Perhaps he could put all this to the test by trying it out on Thora Kilmartin. Thora he could trust. She was, of course, lumbered with that difficult husband. But there was a way of circumventing him. One of the advantages of the mobile phone, he sometimes thought, was that the chances were that when you made a call on it you were sure of the identity of the woman or man who answered. Possibly there were instances of someone lending her phone to someone else but they must be rare. At any rate, he knew that when he called Thora’s number it would be she who answered and not Tony Kilmartin.
He completed his homeward walk thinking of Jason Sams and his intervention in the case of Duncan Crisp, made no doubt not, as Jason’s mother thought, out of public-spiritedness or respect for the law but just to look well with the police. Laughing at Maxine’s tales of Jason and his partner, child and siblings had been suspended around the time of Jeremy Legg’s car accident but he and Dora had revived it again once danger seemed past. After all, the prospect of another anecdote of Jason’s business succees, wild estimate of Isabella’s future or comment on Nicky’s good fortune in having such a partner, had been something to mitigate the presence of Maxine in the house. Now, cautiously, they could start being amused again.
Thora Kilmartin he called when he got home. Their parting had been friendly in a cold sort of way but now she seemed genuinely pleased to hear his voice. Of course they must meet again but she would be coming to Kingsmarkham for Sarah’s memorial service. Would he be there? He had forgotten about the memorial service but now he knew it was taking place he would. Perhaps they could talk afterwards. Thora said her husband wouldn’t be with her, and from her tone when she mentioned the man’s name, he could almost see the distortion of her face and the casting up of eyes.
Wexford and Dora had their shared laughter and their amused mulling over Maxine’s narrative of the morning – they had it just once.

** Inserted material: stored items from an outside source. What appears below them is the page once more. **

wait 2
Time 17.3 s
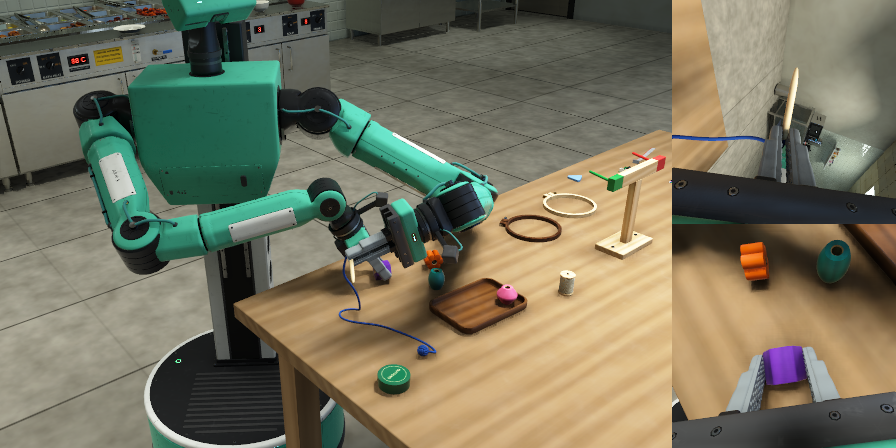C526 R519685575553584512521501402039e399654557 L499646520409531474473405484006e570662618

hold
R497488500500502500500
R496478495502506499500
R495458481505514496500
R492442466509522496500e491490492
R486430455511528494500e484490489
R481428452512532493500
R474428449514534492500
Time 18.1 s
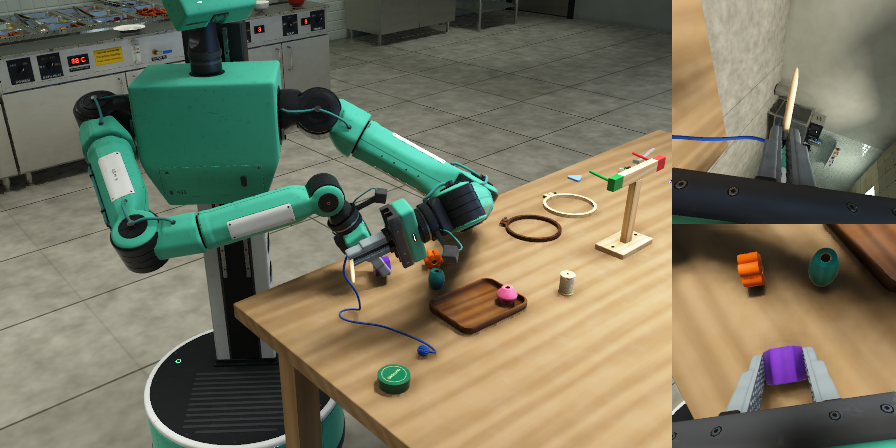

Although they didn’t know it, the laughter was due to stop. Almost from this moment Jason Sams was no longer funny. It would not be an exaggeration to call Jason Sams a figure of tragedy. For them it began with Maxine not coming in to work and not phoning to explain why not, an almost unheard-of happening.
‘Lost her mobile, I expect,’ said Dora.
‘Hasn’t she looked down the back of the sofa?’
Maxine hadn’t lost her phone. She was not thinking about phones except of their use as a means of summoning medical help and this had been done within two minutes of Jason going into his daughter’s bedroom at seven thirty in the morning. In spite of Nicky’s telling him to leave her alone, be thankful for a bit of peace, he had been surprised by no sound coming from Isabella’s room, no crying or shouting and no sudden appearance of the child calling out for Daddy. She was still in her cot and she was jerking up and down, her whole body making violent rhythmic movements. Jason called her name, ‘Isabella!’